Cave, competizione e controlli

La governance, le “seconde lavorazioni” e le condizioni di lavoro sono diventati nodi cruciali da sciogliere per il rilancio del sistema

La prima legge provinciale promulgata nel 2017 riscrive, dopo un decennio, le regole per la gestione delle 150 cave trentine, delle quali 90 di porfido, un «talento» donato al Trentino dalla natura, ma non sfruttato nel modo migliore. Una profonda crisi ha messo il settore in ginocchio, dimezzandone gli addetti, ridottisi negli ultimi quindici anni a meno di 700 (830 contando anche gli extraporfido). Una crisi in cui annaspa un insieme poco innovativo di piccole imprese (8,5 addetti in media), non molto propense ad aggregarsi e troppo inclini, o costrette, a competere sul prezzo a danno della qualità. La governance, le «seconde lavorazioni» e le condizioni di lavoro sono diventati nodi cruciali da sciogliere per il rilancio del sistema.

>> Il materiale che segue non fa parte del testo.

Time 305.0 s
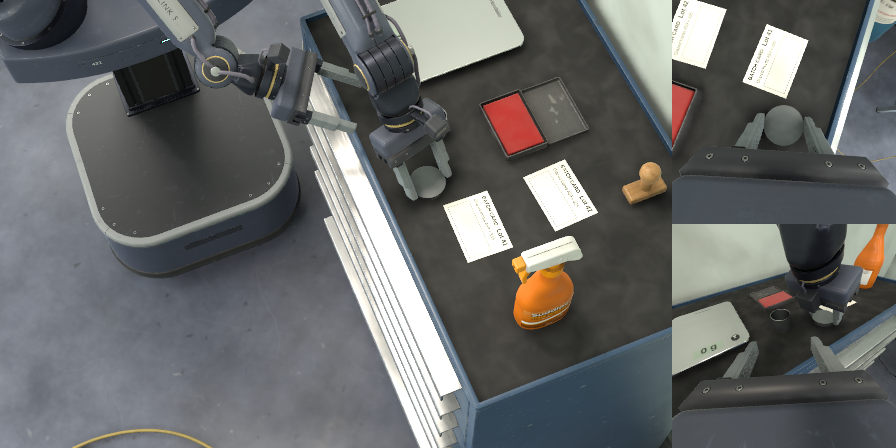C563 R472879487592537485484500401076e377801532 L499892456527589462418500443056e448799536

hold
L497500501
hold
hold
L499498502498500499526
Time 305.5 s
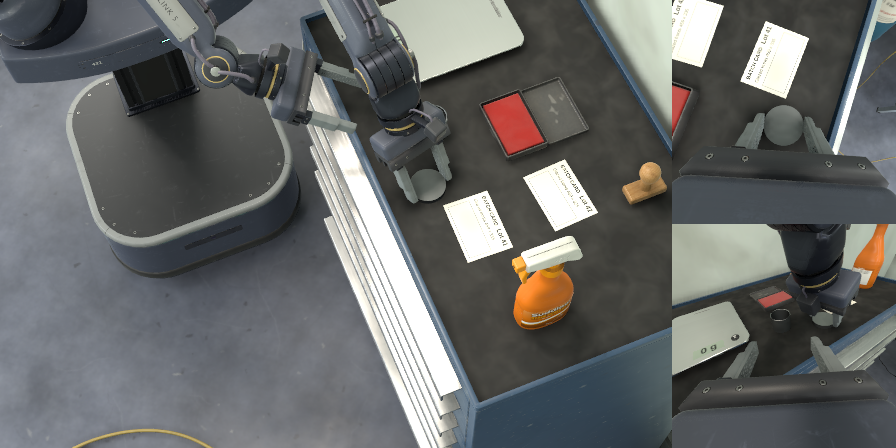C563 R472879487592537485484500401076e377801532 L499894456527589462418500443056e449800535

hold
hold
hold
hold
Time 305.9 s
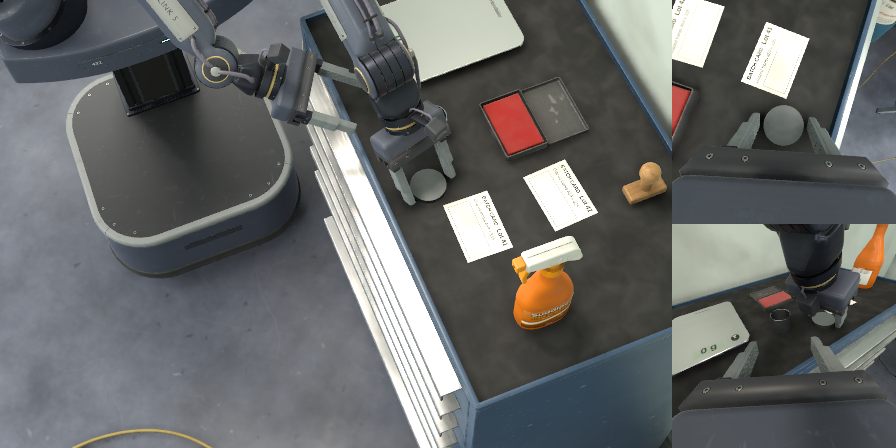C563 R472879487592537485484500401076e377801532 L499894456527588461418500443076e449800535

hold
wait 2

La nuova legge confida nelle gestioni associate dei Comuni, ma anche in un più forte ruolo di stimolo e di controllo della Giunta provinciale, cui affida una serie di strumenti potenziati: il disciplinare-tipo di concessione, il bando-tipo di gara per il porfido (che prevede di valutare anche la qualità del concorrente e l’occupazione), i criteri per i nuovi lotti, più grandi degli attuali (macrolotti), il programma dei controlli ambientali, minerari, sanitari e retributivo-contributivi, per finire con il rilancio del Distretto del porfido e della pietra trentina. Ma il vero «strappo» con le cattive abitudini del passato sono i vincoli alle seconde lavorazioni, quelle, per capirci, con cui si passa dal materiale semilavorato (il «grezzo») ai prodotti per l’edilizia (cubetti, binderi, piastrelle). Si stima che oggi i cavatori lavorino non più della metà del grezzo; il resto è ceduto ad altre aziende, in genere poco strutturate, con alta natimortalità e vari aspetti critici, specie rispetto alla qualità del lavoro. La nuova legge impone perciò alle ditte con cava pubblica di lavorare una parte consistente del grezzo con propri dipendenti, a regime non meno dell’80 per cento. Della parte ceduta a terzi, quindi il 20 per cento massimo, va data comunicazione al comune, per consentirne la tracciabilità, e quindi controlli più efficaci, anche grazie all’obbligo di pesatura dei materiali di cava, che rende oggettive le quantità. «Se applicata bene, la nuova legge, con i macrolotti e le tre regole sulle seconde lavorazioni (80-20, pesatura e tracciabilità del grezzo) sarà una vera rivoluzione, che può far ripartire il settore» afferma l’ing. Alessandro Tomasi, dirigente del Servizio minerario, in genere poco incline ai proclami.

In effetti la nuova legge usa «medicine» forti; mette robusti paletti all’autonomia dei comuni e all’organizzazione dei cavatori, ma soprattutto rende praticabile l’obiettivo principale della legge del 2006: l’apertura del sistema estrattivo a nuove energie imprenditoriali. Taluni, sbrigativamente, definiscono quella legge «fallita»: in realtà la misura più dirompente, cioè la messa all’asta dei rinnovi delle concessioni in essere, non è stata di fatto ancora applicata, perché è in corso il lungo periodo transitorio. Ma quella misura è il germe della rinascita: le cave pubbliche, che dal 1980 sono in mano alle stesse imprese, fra qualche tempo saranno riassegnate con procedura competitiva. Non è detto che ciò sarà risolutivo, ma sarà comunque una sferzata benefica, visto che il regime delle concessioni bloccate, alla lunga, non si è rivelato per niente salutare. Come ogni forma antistorica di protezionismo.